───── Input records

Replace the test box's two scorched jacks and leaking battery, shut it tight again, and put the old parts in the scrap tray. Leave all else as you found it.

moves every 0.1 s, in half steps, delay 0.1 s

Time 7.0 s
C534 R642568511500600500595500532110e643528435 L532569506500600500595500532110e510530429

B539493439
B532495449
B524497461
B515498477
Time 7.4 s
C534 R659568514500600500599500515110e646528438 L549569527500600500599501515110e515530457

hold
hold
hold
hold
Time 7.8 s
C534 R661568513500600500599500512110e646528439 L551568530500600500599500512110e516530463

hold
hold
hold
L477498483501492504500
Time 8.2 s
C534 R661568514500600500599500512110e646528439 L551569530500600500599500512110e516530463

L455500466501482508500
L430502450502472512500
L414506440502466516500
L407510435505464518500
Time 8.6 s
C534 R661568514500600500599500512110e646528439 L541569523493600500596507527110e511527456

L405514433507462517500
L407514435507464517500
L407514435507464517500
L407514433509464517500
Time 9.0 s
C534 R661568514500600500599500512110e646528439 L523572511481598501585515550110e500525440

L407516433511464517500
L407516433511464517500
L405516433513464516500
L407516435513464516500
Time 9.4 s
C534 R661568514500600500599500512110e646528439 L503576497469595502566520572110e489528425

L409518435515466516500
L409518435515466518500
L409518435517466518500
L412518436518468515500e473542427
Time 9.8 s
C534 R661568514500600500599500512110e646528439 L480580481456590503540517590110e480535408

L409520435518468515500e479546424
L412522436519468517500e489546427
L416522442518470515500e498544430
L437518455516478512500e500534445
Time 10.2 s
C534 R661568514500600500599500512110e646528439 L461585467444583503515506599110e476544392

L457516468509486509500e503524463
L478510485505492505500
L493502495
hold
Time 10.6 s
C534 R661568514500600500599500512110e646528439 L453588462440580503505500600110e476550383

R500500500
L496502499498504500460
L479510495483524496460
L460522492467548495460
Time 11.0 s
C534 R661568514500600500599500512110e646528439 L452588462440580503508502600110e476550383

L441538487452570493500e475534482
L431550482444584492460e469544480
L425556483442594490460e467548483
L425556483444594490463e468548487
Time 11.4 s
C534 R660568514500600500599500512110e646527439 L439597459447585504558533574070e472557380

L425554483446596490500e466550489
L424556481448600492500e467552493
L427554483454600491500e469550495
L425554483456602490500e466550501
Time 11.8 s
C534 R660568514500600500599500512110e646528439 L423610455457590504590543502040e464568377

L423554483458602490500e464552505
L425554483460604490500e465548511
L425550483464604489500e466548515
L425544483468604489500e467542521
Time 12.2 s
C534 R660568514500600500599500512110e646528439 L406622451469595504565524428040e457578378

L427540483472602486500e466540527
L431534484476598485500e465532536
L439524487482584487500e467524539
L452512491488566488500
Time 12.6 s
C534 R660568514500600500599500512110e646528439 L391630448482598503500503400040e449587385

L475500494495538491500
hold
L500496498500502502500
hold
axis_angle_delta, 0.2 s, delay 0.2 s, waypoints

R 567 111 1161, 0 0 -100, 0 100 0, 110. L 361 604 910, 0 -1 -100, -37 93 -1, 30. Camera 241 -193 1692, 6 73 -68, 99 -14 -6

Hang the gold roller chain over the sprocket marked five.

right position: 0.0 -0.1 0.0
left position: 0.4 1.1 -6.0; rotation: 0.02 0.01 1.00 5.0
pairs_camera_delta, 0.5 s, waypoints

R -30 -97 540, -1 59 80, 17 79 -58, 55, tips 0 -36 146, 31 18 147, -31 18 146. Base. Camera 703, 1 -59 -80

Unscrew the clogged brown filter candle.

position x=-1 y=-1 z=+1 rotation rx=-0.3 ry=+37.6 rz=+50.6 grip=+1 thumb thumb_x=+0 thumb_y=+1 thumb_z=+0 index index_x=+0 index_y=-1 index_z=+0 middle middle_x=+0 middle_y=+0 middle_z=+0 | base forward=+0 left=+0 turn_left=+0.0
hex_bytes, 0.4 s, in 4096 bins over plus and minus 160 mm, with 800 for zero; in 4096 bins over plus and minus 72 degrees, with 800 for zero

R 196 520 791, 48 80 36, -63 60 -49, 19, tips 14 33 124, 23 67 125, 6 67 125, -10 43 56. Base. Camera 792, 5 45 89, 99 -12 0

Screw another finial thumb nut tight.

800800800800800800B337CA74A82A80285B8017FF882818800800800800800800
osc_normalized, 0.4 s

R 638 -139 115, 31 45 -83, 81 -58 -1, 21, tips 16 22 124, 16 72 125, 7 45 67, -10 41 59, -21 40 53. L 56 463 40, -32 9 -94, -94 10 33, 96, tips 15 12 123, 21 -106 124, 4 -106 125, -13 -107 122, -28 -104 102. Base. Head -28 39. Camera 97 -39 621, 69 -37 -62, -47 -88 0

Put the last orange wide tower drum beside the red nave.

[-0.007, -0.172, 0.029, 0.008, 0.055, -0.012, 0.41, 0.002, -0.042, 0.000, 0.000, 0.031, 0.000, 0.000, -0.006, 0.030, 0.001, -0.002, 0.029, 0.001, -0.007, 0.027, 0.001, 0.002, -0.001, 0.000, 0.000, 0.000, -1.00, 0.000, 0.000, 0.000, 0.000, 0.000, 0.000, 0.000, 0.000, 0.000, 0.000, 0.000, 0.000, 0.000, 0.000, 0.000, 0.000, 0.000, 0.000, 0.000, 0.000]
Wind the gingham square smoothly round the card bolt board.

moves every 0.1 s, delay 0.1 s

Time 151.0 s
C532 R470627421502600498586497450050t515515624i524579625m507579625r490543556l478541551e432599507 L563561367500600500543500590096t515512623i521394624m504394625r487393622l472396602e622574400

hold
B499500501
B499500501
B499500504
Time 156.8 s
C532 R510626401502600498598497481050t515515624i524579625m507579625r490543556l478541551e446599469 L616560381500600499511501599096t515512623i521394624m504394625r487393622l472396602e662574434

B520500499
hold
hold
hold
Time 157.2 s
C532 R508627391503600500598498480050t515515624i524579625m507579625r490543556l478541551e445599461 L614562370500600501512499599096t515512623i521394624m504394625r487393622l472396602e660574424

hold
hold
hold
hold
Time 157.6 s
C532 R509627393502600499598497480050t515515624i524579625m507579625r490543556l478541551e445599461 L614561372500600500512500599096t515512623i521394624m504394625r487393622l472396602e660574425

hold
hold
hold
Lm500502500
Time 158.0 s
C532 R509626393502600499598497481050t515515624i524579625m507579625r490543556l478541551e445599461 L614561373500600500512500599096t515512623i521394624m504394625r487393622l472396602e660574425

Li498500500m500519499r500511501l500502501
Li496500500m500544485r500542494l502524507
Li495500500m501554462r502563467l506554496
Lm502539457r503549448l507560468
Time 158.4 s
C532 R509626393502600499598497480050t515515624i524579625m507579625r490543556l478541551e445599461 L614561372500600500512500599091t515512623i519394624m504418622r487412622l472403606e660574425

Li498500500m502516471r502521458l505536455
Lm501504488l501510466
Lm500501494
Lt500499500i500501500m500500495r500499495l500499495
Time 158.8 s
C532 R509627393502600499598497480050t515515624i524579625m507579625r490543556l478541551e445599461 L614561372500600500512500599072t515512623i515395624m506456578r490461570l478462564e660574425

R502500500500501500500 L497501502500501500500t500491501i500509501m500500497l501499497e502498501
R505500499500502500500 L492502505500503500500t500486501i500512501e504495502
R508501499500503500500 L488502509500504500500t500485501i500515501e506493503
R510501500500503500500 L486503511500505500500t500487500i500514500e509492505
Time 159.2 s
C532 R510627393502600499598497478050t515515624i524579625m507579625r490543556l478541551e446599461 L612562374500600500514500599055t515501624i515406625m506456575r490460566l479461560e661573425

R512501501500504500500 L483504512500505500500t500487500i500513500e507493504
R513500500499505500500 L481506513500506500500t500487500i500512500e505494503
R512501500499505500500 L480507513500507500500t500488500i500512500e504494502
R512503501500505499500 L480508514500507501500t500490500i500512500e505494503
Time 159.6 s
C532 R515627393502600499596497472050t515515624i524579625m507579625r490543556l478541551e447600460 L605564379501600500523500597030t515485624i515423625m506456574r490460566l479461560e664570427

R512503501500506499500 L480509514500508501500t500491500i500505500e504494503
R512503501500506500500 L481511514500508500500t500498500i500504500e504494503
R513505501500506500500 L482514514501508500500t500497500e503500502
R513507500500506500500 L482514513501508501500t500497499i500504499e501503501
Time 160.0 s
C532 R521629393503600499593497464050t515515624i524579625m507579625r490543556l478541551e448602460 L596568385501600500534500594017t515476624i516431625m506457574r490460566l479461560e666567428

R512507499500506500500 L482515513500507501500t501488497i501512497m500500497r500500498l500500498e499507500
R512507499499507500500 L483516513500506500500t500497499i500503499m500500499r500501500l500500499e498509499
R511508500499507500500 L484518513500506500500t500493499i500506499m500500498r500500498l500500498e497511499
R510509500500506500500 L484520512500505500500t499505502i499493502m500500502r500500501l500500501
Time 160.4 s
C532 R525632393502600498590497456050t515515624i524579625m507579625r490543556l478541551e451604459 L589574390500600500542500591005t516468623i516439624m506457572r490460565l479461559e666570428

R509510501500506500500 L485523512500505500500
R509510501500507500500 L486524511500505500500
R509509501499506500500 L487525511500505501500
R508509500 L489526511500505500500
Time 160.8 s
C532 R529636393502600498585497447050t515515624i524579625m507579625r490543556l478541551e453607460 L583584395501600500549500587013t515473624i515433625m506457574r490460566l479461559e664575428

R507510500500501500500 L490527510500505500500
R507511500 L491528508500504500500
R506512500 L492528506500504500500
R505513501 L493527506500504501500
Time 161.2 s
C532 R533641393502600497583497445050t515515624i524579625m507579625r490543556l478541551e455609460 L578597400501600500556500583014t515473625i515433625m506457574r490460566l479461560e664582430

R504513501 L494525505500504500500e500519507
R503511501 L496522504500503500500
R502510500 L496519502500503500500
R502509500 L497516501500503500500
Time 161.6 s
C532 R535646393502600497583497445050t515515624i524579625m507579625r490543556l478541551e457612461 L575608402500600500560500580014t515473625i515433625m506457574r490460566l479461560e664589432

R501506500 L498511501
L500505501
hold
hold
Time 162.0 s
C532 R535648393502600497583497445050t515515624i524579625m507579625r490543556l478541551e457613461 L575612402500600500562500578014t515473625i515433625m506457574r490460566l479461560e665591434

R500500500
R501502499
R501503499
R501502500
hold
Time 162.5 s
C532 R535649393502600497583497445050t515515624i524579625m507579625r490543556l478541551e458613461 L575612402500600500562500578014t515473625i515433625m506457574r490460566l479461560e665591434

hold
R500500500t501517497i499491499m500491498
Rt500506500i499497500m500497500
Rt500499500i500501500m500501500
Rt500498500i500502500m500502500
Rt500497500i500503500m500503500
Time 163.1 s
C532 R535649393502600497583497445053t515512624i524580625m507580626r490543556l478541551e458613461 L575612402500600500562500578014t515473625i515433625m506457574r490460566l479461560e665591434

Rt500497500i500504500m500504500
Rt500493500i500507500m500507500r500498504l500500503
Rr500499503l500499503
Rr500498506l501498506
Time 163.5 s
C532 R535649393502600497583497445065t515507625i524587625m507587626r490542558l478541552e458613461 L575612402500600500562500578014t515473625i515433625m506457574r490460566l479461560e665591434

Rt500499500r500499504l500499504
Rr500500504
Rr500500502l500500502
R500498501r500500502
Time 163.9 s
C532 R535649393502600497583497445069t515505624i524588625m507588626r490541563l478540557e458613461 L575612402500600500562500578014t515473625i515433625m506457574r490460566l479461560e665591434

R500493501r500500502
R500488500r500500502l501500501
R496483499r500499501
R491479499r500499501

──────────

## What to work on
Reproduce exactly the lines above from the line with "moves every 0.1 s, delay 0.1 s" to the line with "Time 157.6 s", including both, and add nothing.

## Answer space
moves every 0.1 s, delay 0.1 s

Time 151.0 s
C532 R470627421502600498586497450050t515515624i524579625m507579625r490543556l478541551e432599507 L563561367500600500543500590096t515512623i521394624m504394625r487393622l472396602e622574400

hold
B499500501
B499500501
B499500504
Time 156.8 s
C532 R510626401502600498598497481050t515515624i524579625m507579625r490543556l478541551e446599469 L616560381500600499511501599096t515512623i521394624m504394625r487393622l472396602e662574434

B520500499
hold
hold
hold
Time 157.2 s
C532 R508627391503600500598498480050t515515624i524579625m507579625r490543556l478541551e445599461 L614562370500600501512499599096t515512623i521394624m504394625r487393622l472396602e660574424

hold
hold
hold
hold
Time 157.6 s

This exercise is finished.